NanoXplore and STMicroelectronics Achieve Space Milestone with NG-ULTRA Qualification
NanoXplore and STMicroelectronics have just announced a major breakthrough: the NG-ULTRA radiation-hardened SoC FPGA is now officially qualified for space applications. Designed specifically for low- and medium-Earth orbit (LEO/MEO) constellations, this chip will power satellite systems for flagship European missions like Galileo, Copernicus, and potentially IRIS².
First Product Certified to New ESCC 9030 Standard
This qualification is a game-changer for Europe’s space ecosystem. NG-ULTRA is the first product to meet ESCC 9030, a brand-new European standard for high-performance microcircuits using flip-chip packaging on organic substrates or plastic.
It delivers the reliability space missions demand while ditching heavier, pricier ceramic packages perfect for deep space but overkill for high-volume constellations.
The “new space” era think satellite swarms, LEO/MEO orbits, and mass deployments is reshaping onboard electronics. Teams need more computing power, lower power draw, and costs that scale with volume. NG-ULTRA s teps up by enabling edge computing in orbit, cutting data transmission bottlenecks to ground stations.
It targets critical functions like onboard computers, data management and routing, real-time image/video processing (compression and encoding), Software Defined Radio (SDR) for flexible comms, and autonomous operations (detection, recognition, supervision).
A Fully European, Secure Supply Chain
This isn’t just about performance it’s about sovereignty. The radiation-hardened SoC FPGA builds a 100% European supply chain for design, manufacturing, assembly, and testing, reducing critical dependencies for long-haul missions.
NanoXplore taps its R&D hubs in Paris, Grenoble, and Montpellier, plus STMicroelectronics’ European sites: Grenoble (R&D/design), Crolles (300mm digital fab), Rennes (space packaging), Grenoble/Agrate (testing/reliability), and backup facilities across the continent.
Cutting-Edge Technical Specs
NG-ULTRA packs a quad-core Arm Cortex-R52 processor with programmable logic into one efficient SoC boosting design flexibility, shrinking board complexity, and optimizing latency, mass, and power.
Built on ST’s 28nm FD-SOI platform (famed for energy efficiency and radiation resistance), it adds advanced hardening to withstand launch shocks, thermal swings, vibrations, and orbital harshness.

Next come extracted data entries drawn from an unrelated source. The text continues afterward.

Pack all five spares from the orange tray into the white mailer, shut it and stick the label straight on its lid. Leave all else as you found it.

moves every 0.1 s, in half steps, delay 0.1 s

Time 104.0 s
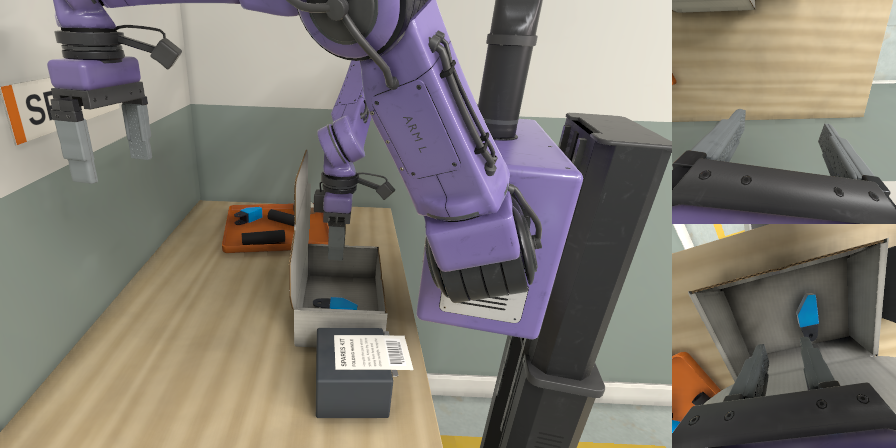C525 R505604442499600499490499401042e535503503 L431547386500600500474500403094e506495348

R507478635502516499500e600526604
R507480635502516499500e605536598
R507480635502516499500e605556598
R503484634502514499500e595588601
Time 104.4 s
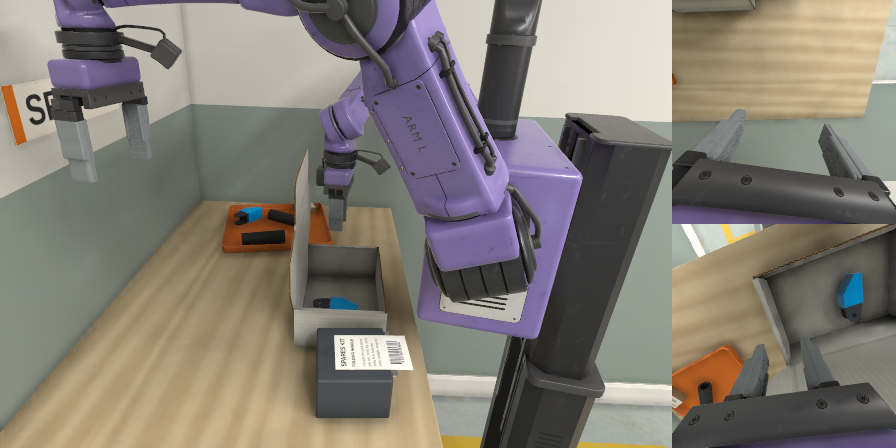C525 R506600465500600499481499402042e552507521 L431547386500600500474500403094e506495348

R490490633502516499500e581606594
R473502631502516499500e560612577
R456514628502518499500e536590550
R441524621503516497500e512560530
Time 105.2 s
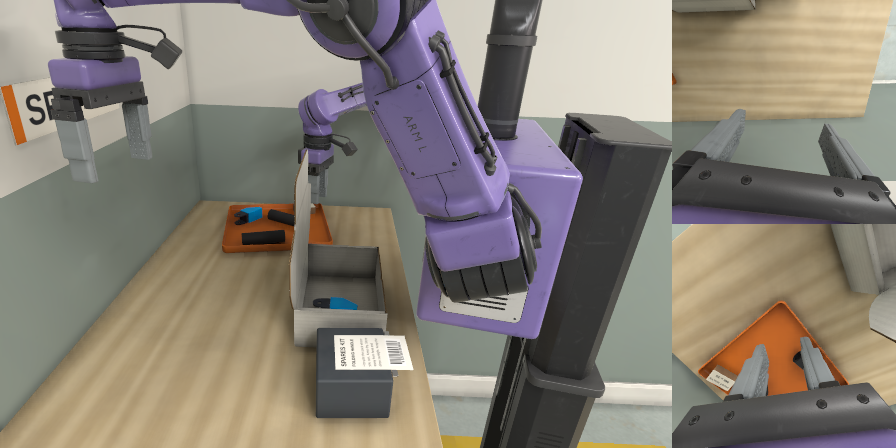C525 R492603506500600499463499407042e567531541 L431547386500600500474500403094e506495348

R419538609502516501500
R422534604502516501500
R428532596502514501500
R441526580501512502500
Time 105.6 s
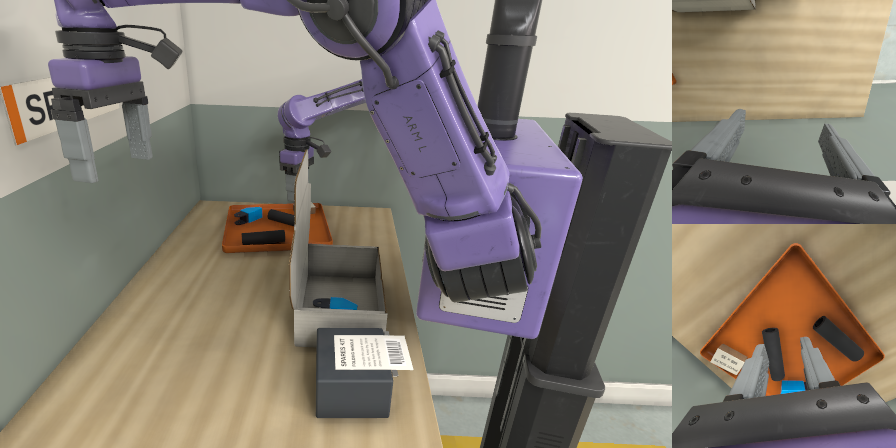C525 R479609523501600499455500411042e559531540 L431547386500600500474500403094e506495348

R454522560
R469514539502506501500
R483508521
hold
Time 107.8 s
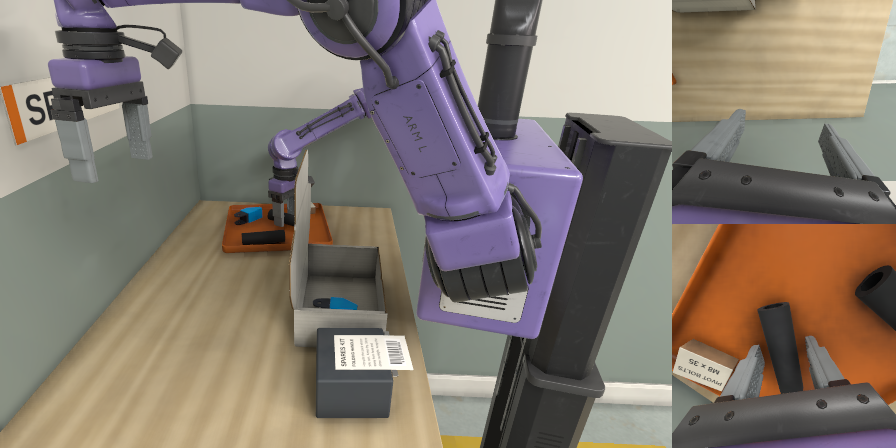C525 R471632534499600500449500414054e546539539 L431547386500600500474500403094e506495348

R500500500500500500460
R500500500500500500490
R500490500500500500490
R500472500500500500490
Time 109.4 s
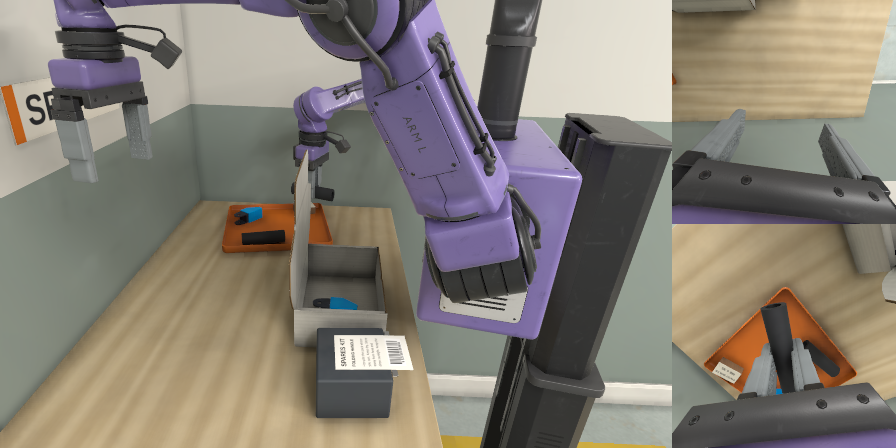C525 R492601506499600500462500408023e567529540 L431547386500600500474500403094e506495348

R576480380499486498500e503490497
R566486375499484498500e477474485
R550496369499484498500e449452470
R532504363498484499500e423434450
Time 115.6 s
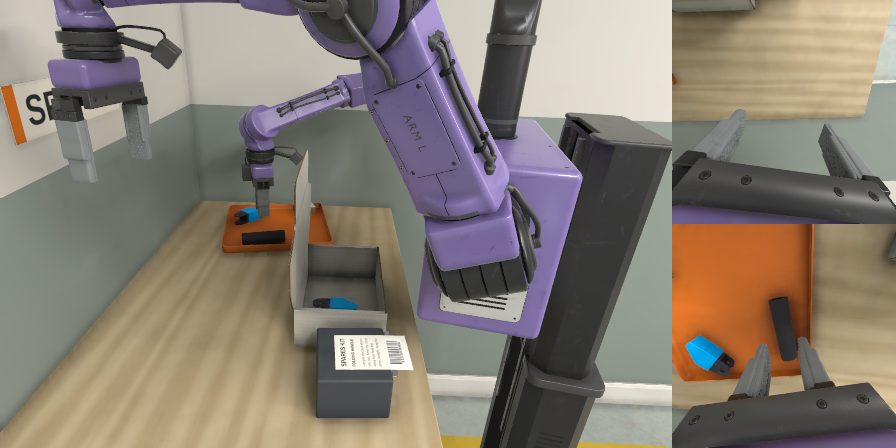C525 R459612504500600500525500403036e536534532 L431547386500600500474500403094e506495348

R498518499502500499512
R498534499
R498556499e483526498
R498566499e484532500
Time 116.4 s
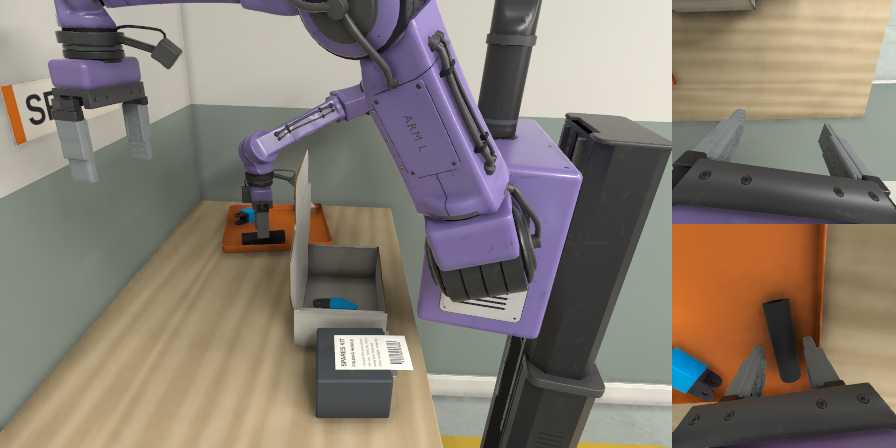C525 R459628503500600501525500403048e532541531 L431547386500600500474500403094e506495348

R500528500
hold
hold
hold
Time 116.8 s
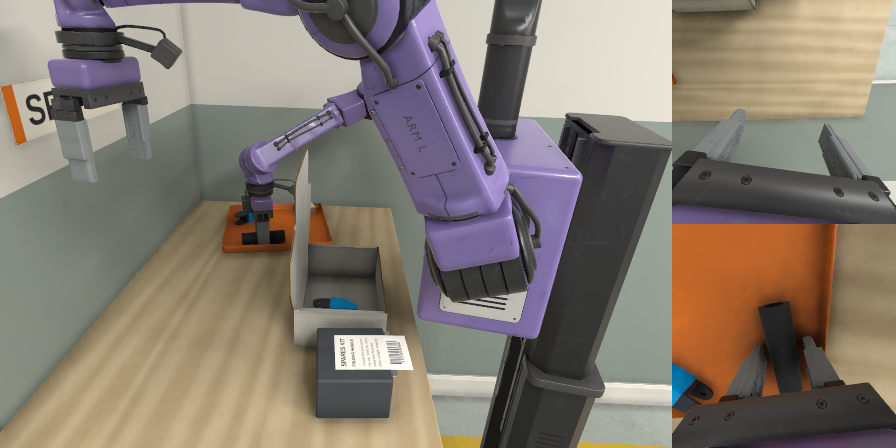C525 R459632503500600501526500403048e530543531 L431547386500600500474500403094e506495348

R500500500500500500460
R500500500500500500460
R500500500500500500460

Radiation resilience includes:
- TID tolerance: Up to 50 krad (Si) for long-term reliability
- SEL immunity: Tested to 65 MeV·cm²/mg
- SEU immunity: Validated beyond 60 MeV·cm²/mg LET
Performance highlights
537k LUTs + 32 Mb RAM for demanding onboard computing. Its SRAM-based architecture allows unlimited in-orbit reconfiguration, update hardware like software post-launch, adapt to new standards, or tweak for mission phases. This future-proofs satellites for extended life.
An evaluation kit is available too, speeding prototyping, interface validation, risk reduction, and software/logic development before flight production.
Leadership Comments
“The ESCC 9030 qualification for the NG-ULTRA is a historic step. It proves that Europe now masters the entire production chain for cutting-edge digital components tailored to the requirements of both deep-space and new space constellations. Thanks to the support of the ESA, CNES, and the European Commission (via DG-DEFIS), NanoXplore & STMicroelectronics are securing EU strategic autonomy while making European satellites more competitive than ever.” — Édouard Lepape, CEO, NanoXplore.
“Space applications require robust sovereign supply chain, radiation-hardened and cost-optimized chips. ST is leveraging its expertise in GEO and LEO platforms with proven FD-SOI technology, hardening expertise, manufacturing, advanced packaging and quality assurance assets in Europe to enable NanoXplore’s NG-ULTRA to the New Space market,” said Thomas Goust, Division General Manager of Space Division, RF & Optical Communication sub-group at STMicroelectronics.